Re: Hints on constructing/running Solr analyzer chains standalone

Posted by Jack Krupansky <ja...@basetechnology.com>.

I've been through all that code in Solr, and it sounds like you'd have to 
replicate its function. Wow, that's a truly ambitious task! Good Luck!

I'm sure that a fair amount of it could be refactored dramatically to be a 
lot simpler since Solr evolved piecemeal over the years, but... that's 
another monumental task.

And it would indeed be great to have a field type editor and field type API 
for the Solr Admin UI/API itself.

As Uwe indicated, the factories are already in Lucene, so all you need to do 
is generate their parameters from the field type filter parameters. But... 
for a friendly development tool you would probably like a lot more friendly 
parameter checking and error reporting than the raw exceptions (and weak 
validation) found in the traditional Solr/Lucene factories. Again, a lot of 
that could be refactored since it has evolved over the years, but... that's 
another monumental task. Still, Solr would so much the better for it.

And self-describing (and self-documenting) filter factories would be a 
fantastic improvement to Solr.

-- Jack Krupansky

-----Original Message----- 
From: Alexandre Rafalovitch
Sent: Saturday, July 12, 2014 1:16 PM
To: dev@lucene.apache.org
Subject: Re: Hints on constructing/running Solr analyzer chains standalone

I don't want to read the schema.xml, but I do want to create factories
using the same parameters they use in schema. So, it looks like I need
to play around with ResourceLoaders and maybe SPI loaders, so things
like wordlists get loaded.

Starting from FieldAnalyzer turned out to be a dead-end because it was
using pre-initialized field definitions. But starting again from Test
cases seem to be somewhat more productive.

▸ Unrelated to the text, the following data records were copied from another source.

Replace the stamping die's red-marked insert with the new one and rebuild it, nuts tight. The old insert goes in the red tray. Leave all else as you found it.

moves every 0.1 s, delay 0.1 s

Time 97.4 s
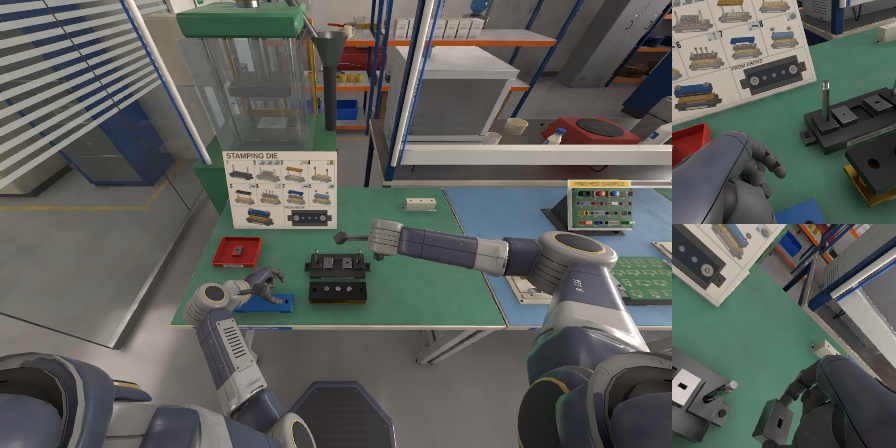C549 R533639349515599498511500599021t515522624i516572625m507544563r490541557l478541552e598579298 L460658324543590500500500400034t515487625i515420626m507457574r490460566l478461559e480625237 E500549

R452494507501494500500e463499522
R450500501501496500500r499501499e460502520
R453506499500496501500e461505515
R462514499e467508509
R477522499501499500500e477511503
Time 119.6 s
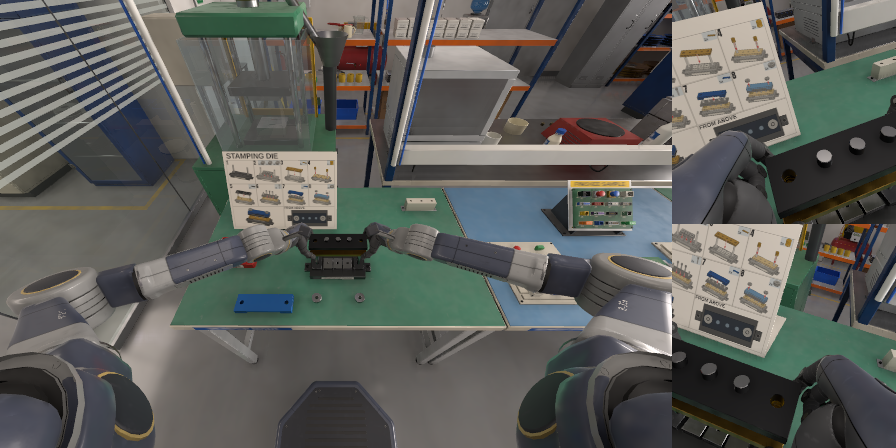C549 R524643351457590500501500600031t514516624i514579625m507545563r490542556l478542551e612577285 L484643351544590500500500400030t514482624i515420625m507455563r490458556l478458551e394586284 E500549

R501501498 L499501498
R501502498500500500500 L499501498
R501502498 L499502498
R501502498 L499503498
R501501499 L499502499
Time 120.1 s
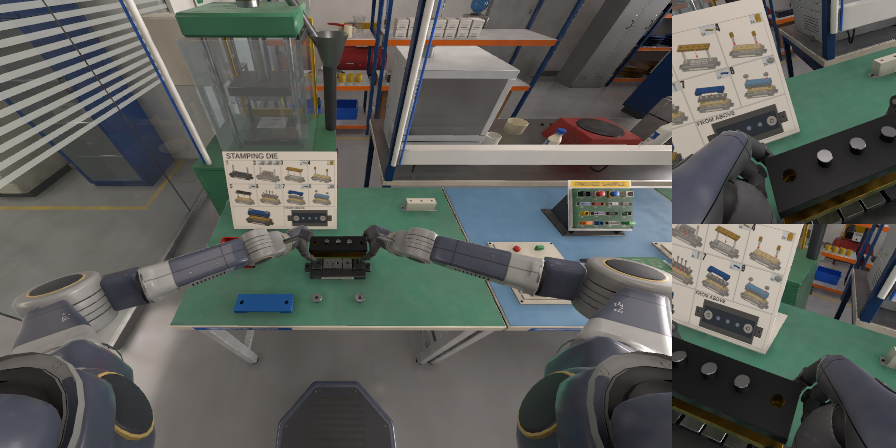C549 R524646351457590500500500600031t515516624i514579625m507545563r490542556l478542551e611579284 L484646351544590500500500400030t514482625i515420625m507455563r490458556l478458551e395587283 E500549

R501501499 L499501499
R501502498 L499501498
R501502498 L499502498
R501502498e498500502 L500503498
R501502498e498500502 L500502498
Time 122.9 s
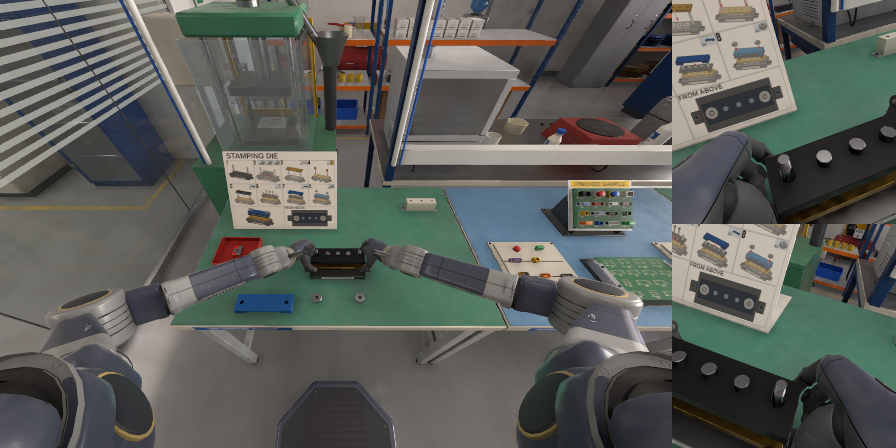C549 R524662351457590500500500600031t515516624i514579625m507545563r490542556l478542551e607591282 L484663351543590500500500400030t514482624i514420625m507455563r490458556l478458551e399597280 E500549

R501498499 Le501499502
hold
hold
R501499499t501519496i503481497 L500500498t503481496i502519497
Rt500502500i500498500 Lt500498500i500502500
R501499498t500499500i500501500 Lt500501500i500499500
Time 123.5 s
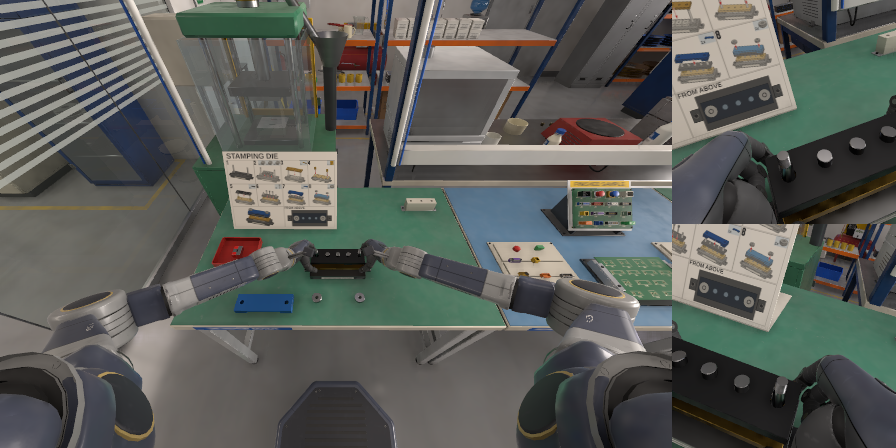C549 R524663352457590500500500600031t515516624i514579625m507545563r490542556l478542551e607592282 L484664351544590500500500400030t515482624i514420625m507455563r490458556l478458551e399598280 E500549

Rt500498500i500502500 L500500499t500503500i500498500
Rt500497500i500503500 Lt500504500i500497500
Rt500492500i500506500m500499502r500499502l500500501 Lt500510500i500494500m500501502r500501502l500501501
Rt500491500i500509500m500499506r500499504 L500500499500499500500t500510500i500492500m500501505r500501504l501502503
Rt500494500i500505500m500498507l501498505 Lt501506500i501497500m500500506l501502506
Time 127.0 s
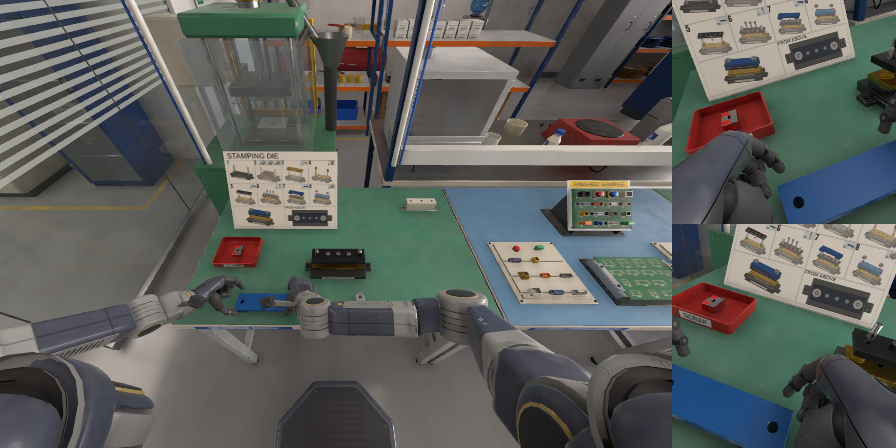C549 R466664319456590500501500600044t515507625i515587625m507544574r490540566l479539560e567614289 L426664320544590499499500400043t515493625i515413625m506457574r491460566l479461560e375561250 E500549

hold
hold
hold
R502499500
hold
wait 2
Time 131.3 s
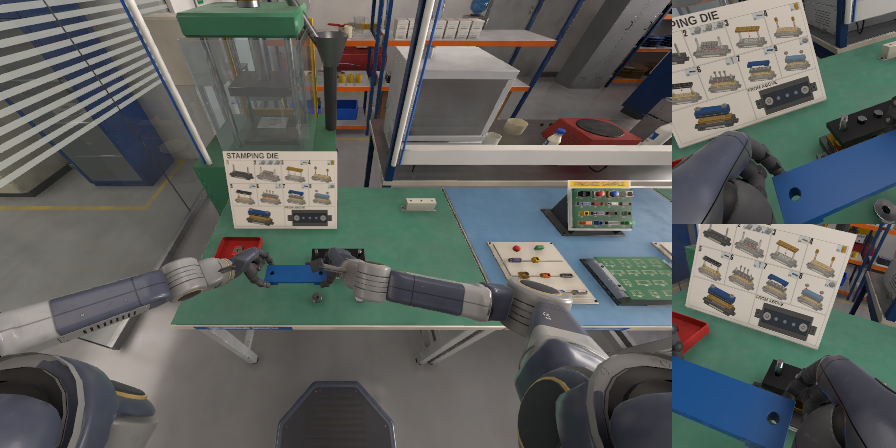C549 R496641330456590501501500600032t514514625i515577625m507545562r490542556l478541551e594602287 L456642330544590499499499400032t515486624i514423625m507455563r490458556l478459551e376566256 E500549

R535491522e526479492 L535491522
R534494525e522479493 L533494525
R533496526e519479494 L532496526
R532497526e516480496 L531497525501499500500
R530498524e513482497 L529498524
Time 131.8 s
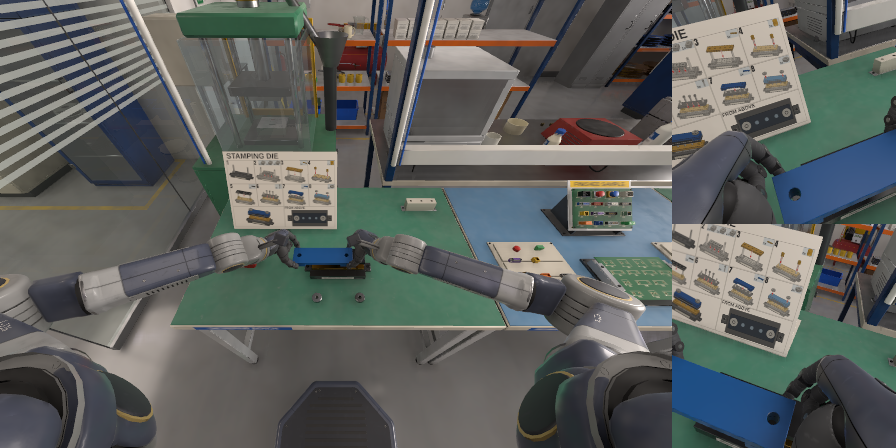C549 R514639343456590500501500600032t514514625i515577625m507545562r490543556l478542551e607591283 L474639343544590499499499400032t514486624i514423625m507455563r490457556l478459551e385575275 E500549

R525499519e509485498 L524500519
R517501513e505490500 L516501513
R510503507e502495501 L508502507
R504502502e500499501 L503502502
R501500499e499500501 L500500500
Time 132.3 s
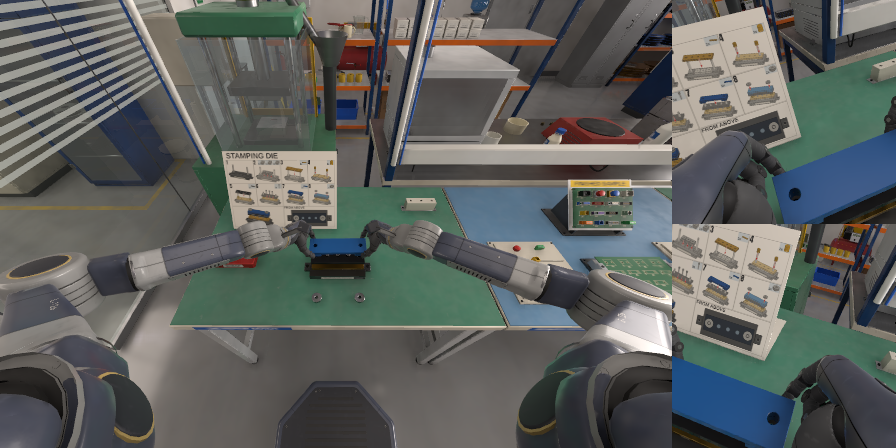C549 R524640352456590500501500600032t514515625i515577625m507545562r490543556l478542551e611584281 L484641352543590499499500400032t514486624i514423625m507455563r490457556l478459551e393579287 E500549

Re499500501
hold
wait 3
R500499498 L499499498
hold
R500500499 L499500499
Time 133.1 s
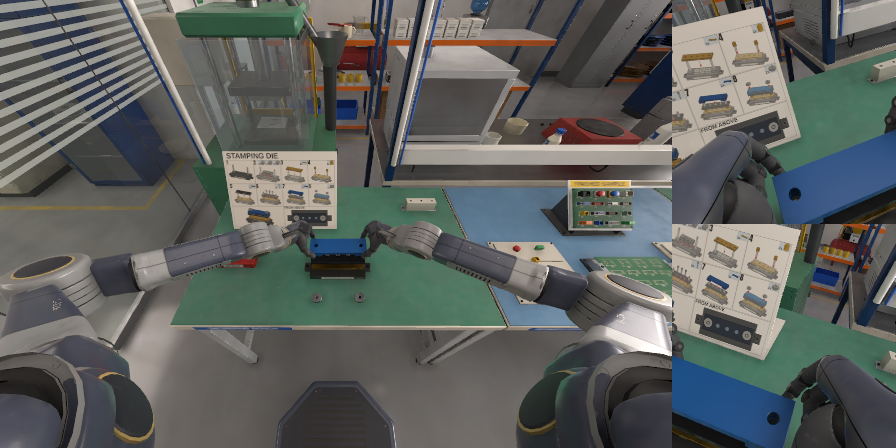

The idea for the project is to give a web UI where a user can quickly
put one or more analyzer stacks together and see how it/they perform
against text (multiple texts). A bit similar to FieldAnalyzer but
allow to have multiple stacks side-by-side and NOT needing to reload
the core to add new ones. Then, generate the XML definition, ready for
pasting in. That's the target anyway.

Regards,
   Alex.
Personal: http://www.outerthoughts.com/ and @arafalov
Solr resources: http://www.solr-start.com/ and @solrstart
Solr popularizers community: https://www.linkedin.com/groups?gid=6713853

On Sat, Jul 12, 2014 at 11:34 PM, Uwe Schindler <uw...@thetaphi.de> wrote:
> Hi,
>
>
>> Hmmmm, I think it's reasonably straightforward to construct what is 
>> implied
>> by a Solr analysis chain in Lucene, would that do? Or do you want to read 
>> a
>> schema.xml file outside Solr?
>>
>> If the former, then you can pretty much skip the Solr code entirely.
>
> Read this: 
> http://lucene.apache.org/core/4_9_0/core/org/apache/lucene/analysis/package-summary.html#package_description
>
> To do analysis, Solr is not needed at all, unless you want to read 
> schema.xml files. If you want to do this, that is quite easy using the 
> IndexSchema class. You can then get the analyzer from the field type or 
> field name. How to use the analyzer is described above and unrelated to 
> Solr.
>
> Uwe
>
>> On Sat, Jul 12, 2014 at 6:59 AM, Alexandre Rafalovitch 
>> <ar...@gmail.com>
>> wrote:
>> > Hello,
>> >
>> > I am interested in creating and running Solr analyzer chains outside
>> > of normal process (no live Solr). Just construct a chain, feed it
>> > tokens and see what happens.
>> >
>> > I would appreciate any hints on what that takes and whether there are
>> > any hidden/weird dependencies (e.g. for resource discoveries). I tried
>> > tracing through FieldAnalysis calls, but can't actually seem to find
>> > the point where the actual analysis is done. Just getting lost in sets
>> > of NamedList<NamedList<... all alike.
>> >
>> > Regards,
>> >    Alex.
>> > Personal: http://www.outerthoughts.com/ and @arafalov Solr resources:
>> > http://www.solr-start.com/ and @solrstart Solr popularizers community:
>> > https://www.linkedin.com/groups?gid=6713853
>> >
>> > ---------------------------------------------------------------------
>> > To unsubscribe, e-mail: dev-unsubscribe@lucene.apache.org For
>> > additional commands, e-mail: dev-help@lucene.apache.org
>> >
>>
>> ---------------------------------------------------------------------
>> To unsubscribe, e-mail: dev-unsubscribe@lucene.apache.org For additional
>> commands, e-mail: dev-help@lucene.apache.org
>
>
> ---------------------------------------------------------------------
> To unsubscribe, e-mail: dev-unsubscribe@lucene.apache.org
> For additional commands, e-mail: dev-help@lucene.apache.org
>

---------------------------------------------------------------------
To unsubscribe, e-mail: dev-unsubscribe@lucene.apache.org
For additional commands, e-mail: dev-help@lucene.apache.org 

---------------------------------------------------------------------
To unsubscribe, e-mail: dev-unsubscribe@lucene.apache.org
For additional commands, e-mail: dev-help@lucene.apache.org

Re: Hints on constructing/running Solr analyzer chains standalone

Posted by Alexandre Rafalovitch <ar...@gmail.com>.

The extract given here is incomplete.